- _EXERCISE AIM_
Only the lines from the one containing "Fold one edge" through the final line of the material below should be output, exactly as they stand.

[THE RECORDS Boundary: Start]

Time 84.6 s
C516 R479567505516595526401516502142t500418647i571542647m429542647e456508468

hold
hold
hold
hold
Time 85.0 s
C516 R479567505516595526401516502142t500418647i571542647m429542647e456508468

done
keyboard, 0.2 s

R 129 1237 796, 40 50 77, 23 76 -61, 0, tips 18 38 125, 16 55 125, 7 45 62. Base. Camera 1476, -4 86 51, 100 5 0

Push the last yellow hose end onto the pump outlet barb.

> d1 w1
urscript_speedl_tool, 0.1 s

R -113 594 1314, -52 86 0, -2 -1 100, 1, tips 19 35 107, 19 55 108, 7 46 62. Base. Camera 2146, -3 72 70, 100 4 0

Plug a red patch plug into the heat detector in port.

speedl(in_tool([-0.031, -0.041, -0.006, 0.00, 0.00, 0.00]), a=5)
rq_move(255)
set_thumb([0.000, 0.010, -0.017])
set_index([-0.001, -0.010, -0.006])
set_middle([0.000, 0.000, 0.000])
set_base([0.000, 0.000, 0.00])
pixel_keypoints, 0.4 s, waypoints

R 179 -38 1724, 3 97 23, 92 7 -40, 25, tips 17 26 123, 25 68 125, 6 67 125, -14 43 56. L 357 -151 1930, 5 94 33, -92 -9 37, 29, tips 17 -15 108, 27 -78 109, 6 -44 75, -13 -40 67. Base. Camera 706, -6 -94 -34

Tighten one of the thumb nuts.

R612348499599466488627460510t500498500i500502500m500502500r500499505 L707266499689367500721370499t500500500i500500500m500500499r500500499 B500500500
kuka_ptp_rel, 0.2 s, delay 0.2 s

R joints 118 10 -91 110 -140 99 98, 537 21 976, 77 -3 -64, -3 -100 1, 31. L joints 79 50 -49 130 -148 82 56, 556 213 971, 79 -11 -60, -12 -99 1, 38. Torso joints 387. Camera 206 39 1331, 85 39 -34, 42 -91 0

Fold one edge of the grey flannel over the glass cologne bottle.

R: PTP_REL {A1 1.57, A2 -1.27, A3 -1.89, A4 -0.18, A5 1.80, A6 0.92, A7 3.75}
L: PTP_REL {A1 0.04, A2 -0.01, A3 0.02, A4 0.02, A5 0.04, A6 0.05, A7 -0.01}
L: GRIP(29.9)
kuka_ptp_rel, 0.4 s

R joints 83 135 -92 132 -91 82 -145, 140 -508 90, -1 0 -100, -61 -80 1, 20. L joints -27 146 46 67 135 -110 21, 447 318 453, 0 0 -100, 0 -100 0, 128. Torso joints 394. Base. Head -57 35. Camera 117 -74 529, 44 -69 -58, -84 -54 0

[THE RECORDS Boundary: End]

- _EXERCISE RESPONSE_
Fold one edge of the grey flannel over the glass cologne bottle.

R: PTP_REL {A1 1.57, A2 -1.27, A3 -1.89, A4 -0.18, A5 1.80, A6 0.92, A7 3.75}
L: PTP_REL {A1 0.04, A2 -0.01, A3 0.02, A4 0.02, A5 0.04, A6 0.05, A7 -0.01}
L: GRIP(29.9)
kuka_ptp_rel, 0.4 s

R joints 83 135 -92 132 -91 82 -145, 140 -508 90, -1 0 -100, -61 -80 1, 20. L joints -27 146 46 67 135 -110 21, 447 318 453, 0 0 -100, 0 -100 0, 128. Torso joints 394. Base. Head -57 35. Camera 117 -74 529, 44 -69 -58, -84 -54 0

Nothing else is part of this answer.